Volume 51
Issue 2
Winter '20

"The Riddle of the Sands"–Peacetime Espionage and Public International Law

Written By: Patrick C. R. Terry


In contrast to the enduring popularity of spy films and novels, the relationship between public international law and espionage has proven to be a less popular topic of discussion amongst academics and lawyers. The state of the law reflects this: while the international community has developed some rules on wartime espionage, there are no treaties or firm rules of customary international law dealing explicitly with the much more common phenomenon of espionage during times of peace. This has led some academics to concur with the motto attributed to France’s External Security Service (DGSE), quoted above, according to which necessity determines the law.
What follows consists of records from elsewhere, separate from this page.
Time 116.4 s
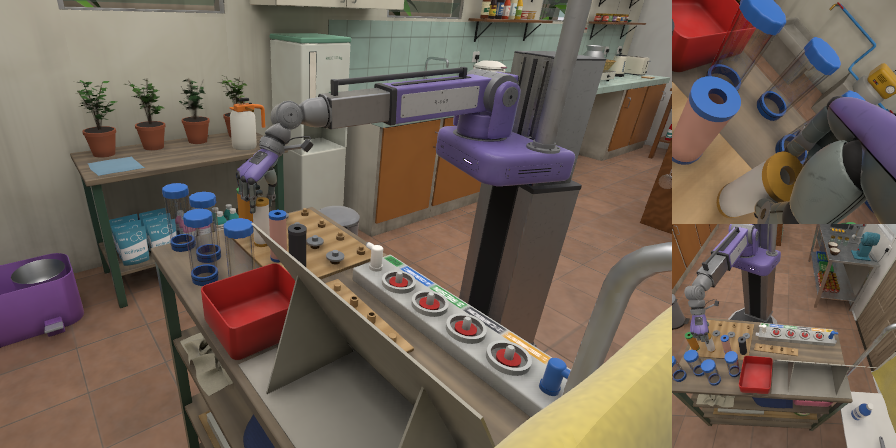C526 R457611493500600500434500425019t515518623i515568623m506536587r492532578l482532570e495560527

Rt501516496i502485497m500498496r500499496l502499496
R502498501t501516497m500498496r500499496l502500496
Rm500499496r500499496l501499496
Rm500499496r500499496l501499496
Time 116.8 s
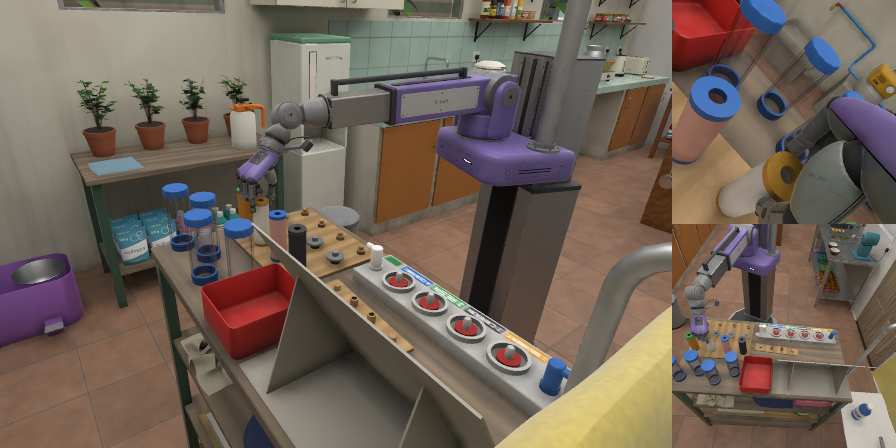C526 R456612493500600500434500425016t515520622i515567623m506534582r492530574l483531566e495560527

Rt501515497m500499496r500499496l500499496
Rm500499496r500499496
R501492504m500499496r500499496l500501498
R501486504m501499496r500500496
Following the Snowden revelations and the allegations of major Chinese and Russian cyber espionage attacks, however, a growing interest in examining whether peacetime espionage activities can be reconciled with international law is becoming apparent.
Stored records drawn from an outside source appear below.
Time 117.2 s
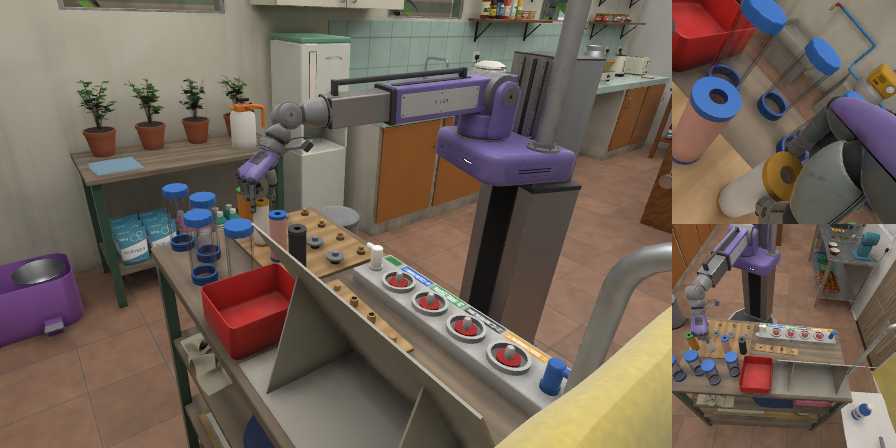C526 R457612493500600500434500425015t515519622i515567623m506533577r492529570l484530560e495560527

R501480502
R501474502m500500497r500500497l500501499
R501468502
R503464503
This Article argues that discussing the lawfulness or unlawfulness of peacetime espionage in international law per se is not only unhelpful, but actually serves to obscure the actual issue: whether a state’s individual espionage activity directed against a target state can be reconciled with international law. I demonstrate that peacetime espionage activities are usually clearly unlawful under public international law, irrespective of whether the spying state employs traditional or more modern methods, i.e., cyber espionage. In fact, far from the relationship between international law and espionage being equivalent to “the Riddle of the Sands,” legal rules are in place that already comprehensively regulate the relationship between peacetime espionage and public international law and are easy to discern if one wishes to do so.